Si votre projet professionnel est central, étudiez les voies complémentaires de sécurisation du droit au travail. À titre d’éclairage pratique, voir notre guide sur la régularisation par le statut auto-entrepreneur et notre analyse dédiée à l’obtention d’un Kbis pour un ressortissant algérien. Ces angles ne remplacent pas l’APS, mais contribuent à une stratégie globale, documentée et crédible.

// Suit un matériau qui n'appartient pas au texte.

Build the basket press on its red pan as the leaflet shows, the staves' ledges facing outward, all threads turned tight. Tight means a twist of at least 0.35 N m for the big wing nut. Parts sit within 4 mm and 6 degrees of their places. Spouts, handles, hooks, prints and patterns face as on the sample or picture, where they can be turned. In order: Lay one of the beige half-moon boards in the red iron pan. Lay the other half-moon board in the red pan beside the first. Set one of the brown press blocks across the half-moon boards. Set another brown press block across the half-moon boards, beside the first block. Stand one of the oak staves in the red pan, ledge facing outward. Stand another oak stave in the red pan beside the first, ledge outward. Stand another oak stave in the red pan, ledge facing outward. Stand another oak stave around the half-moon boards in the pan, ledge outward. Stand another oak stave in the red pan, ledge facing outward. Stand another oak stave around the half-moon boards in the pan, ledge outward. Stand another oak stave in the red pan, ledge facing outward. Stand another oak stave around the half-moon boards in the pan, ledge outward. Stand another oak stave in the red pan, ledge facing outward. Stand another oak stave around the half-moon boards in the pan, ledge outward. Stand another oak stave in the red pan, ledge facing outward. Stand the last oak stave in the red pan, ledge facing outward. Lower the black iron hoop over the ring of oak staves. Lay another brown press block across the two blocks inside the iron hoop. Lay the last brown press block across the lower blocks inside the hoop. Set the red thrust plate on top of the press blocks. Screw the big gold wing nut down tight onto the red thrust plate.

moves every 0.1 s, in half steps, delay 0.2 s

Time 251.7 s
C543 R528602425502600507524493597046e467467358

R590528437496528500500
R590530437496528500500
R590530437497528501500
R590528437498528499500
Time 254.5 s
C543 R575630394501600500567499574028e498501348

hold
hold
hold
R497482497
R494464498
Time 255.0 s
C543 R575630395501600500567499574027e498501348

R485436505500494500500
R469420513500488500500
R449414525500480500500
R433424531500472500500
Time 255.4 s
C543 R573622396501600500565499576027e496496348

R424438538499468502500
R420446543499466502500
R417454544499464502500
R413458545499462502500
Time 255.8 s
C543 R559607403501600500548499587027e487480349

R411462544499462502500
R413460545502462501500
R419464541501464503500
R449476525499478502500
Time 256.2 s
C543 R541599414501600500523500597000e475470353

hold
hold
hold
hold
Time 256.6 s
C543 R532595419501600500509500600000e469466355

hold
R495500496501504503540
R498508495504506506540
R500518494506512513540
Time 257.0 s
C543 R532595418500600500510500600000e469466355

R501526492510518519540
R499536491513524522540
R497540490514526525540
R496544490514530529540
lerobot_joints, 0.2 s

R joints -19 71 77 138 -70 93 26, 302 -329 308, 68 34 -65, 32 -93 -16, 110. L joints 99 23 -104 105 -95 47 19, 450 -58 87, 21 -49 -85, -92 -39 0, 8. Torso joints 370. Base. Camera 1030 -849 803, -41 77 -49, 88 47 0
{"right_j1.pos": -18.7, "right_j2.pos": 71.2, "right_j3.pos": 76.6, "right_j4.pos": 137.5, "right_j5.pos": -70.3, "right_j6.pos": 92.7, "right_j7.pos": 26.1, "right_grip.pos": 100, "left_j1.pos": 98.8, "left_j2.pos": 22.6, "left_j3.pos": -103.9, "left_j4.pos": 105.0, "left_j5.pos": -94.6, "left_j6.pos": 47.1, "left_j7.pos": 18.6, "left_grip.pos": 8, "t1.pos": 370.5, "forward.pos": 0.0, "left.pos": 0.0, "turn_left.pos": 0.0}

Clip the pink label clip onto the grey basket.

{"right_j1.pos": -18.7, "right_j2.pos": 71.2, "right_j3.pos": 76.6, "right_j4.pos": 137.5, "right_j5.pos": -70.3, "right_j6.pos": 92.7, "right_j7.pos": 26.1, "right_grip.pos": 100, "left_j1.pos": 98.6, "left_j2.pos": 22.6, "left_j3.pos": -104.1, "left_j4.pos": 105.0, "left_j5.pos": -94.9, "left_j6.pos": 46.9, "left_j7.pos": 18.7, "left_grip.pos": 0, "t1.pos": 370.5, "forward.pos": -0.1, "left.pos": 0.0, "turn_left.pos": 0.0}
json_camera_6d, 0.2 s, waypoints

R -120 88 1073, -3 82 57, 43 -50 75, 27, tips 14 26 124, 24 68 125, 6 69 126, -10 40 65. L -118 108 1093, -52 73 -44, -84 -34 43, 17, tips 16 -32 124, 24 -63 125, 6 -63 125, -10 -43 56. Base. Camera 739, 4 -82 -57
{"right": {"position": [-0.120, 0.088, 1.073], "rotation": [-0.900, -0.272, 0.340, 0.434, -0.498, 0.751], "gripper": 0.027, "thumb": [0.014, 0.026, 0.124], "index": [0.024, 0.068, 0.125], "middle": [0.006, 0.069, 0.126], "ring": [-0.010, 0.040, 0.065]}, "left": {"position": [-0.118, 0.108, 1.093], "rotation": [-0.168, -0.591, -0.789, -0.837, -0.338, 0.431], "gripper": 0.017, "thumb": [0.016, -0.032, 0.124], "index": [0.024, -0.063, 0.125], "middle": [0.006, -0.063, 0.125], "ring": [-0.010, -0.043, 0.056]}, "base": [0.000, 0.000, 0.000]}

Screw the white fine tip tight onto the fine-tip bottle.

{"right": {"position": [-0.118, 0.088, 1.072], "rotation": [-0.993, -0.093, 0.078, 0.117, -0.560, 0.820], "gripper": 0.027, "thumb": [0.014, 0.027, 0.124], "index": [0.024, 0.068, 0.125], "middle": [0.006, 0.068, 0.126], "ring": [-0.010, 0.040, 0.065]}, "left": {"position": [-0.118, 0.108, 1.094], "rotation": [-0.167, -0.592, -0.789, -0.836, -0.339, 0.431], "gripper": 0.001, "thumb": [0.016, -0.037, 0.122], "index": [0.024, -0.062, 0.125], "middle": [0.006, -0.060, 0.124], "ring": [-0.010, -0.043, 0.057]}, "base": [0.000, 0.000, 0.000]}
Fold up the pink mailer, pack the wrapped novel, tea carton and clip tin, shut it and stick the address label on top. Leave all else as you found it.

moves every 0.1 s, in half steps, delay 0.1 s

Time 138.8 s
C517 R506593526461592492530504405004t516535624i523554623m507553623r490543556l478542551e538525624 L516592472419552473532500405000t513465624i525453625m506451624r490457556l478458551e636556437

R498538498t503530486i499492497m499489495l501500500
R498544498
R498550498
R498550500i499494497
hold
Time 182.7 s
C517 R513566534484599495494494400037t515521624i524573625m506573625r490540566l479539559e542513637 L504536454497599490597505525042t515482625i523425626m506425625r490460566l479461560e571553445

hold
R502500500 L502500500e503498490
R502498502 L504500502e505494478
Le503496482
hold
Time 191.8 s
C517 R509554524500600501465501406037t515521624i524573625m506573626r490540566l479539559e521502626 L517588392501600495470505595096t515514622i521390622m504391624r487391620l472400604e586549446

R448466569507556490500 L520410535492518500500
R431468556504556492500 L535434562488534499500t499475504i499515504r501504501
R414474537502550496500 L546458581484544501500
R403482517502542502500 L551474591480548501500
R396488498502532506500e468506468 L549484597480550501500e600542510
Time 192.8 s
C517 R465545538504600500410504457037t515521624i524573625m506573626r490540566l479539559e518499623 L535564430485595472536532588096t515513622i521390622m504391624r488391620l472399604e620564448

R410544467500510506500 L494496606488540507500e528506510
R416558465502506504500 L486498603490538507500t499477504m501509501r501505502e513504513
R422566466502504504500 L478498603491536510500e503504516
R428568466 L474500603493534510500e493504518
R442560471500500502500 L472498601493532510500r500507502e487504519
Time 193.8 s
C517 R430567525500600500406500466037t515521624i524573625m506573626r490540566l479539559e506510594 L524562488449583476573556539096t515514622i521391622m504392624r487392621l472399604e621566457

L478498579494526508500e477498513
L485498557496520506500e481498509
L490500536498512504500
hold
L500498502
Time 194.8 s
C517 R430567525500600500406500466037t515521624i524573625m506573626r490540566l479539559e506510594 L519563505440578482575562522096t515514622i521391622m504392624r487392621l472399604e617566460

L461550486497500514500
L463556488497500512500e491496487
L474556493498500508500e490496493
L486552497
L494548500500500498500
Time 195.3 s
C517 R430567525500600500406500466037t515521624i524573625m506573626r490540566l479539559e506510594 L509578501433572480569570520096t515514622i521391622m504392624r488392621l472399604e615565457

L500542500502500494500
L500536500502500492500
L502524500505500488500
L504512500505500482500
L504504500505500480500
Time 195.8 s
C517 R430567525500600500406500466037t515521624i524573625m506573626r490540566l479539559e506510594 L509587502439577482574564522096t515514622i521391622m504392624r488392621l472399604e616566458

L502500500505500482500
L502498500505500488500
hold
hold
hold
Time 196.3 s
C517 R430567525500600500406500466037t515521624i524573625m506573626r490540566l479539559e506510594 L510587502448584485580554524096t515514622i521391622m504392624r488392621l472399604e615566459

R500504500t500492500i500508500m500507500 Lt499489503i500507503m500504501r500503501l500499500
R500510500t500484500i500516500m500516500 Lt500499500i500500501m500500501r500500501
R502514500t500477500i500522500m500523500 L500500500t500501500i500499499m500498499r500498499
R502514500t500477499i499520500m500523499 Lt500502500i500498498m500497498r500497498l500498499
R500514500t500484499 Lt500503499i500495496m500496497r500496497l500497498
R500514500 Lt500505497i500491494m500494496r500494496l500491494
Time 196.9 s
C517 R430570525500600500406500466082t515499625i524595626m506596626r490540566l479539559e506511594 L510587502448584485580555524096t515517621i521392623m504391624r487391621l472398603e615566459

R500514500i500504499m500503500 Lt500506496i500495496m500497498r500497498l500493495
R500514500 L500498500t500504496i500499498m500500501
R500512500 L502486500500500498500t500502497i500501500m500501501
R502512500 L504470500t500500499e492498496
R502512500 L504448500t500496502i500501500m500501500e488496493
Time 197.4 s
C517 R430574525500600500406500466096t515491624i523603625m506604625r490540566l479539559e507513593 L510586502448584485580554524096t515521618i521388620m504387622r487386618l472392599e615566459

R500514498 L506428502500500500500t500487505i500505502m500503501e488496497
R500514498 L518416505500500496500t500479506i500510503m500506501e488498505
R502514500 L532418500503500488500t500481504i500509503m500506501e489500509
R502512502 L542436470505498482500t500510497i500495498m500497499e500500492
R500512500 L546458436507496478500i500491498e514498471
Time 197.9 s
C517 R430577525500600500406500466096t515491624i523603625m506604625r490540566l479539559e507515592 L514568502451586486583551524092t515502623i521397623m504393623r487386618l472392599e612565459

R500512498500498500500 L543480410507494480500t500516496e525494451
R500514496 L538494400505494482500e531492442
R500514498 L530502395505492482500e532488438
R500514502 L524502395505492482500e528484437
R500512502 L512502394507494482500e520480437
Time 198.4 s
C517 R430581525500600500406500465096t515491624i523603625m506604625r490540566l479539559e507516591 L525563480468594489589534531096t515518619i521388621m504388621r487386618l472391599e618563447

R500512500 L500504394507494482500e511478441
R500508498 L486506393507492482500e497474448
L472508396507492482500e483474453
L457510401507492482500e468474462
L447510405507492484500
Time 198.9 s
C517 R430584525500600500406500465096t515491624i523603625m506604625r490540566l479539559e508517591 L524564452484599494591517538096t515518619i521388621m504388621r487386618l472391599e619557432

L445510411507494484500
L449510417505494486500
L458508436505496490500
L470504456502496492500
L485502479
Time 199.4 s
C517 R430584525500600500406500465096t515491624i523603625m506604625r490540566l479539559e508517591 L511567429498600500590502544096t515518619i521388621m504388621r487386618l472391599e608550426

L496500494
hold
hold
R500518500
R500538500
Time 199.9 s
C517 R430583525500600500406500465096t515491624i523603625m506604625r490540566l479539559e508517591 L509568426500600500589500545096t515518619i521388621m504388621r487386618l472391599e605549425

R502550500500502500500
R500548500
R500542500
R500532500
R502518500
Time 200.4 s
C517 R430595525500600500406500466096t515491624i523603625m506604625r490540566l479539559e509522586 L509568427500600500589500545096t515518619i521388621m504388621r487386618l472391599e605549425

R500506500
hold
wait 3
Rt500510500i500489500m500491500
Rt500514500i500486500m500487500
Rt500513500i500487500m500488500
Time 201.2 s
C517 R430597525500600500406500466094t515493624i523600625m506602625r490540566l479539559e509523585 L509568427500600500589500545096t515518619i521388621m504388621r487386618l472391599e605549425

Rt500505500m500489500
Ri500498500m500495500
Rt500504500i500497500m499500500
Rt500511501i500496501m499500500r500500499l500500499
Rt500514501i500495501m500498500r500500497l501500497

Passer à l’action : obtenir votre APS sans délai

Agissez dans les 48 heures suivant la notification du jugement : envoyez votre demande d’APS « en exécution du jugement » au service compétent, exigez un rendez-vous daté et préparez un dossier complet. À J+10, relancez. À J+30 sans réponse, enclenchez le référé mesures utiles pour forcer l’exécution. Ce tempo protège votre séjour, votre emploi et votre trésorerie.

Une APS bien rédigée — avec autorisation de travail et, si besoin, mention de droit au retour — est le pont concret entre la victoire judiciaire et la décision de régularisation. Ne laissez pas l’inertie administrative effacer votre succès : formalisez, suivez, escaladez au juge si nécessaire. C’est ainsi que l’on transforme un jugement favorable en sécurité juridique au quotidien.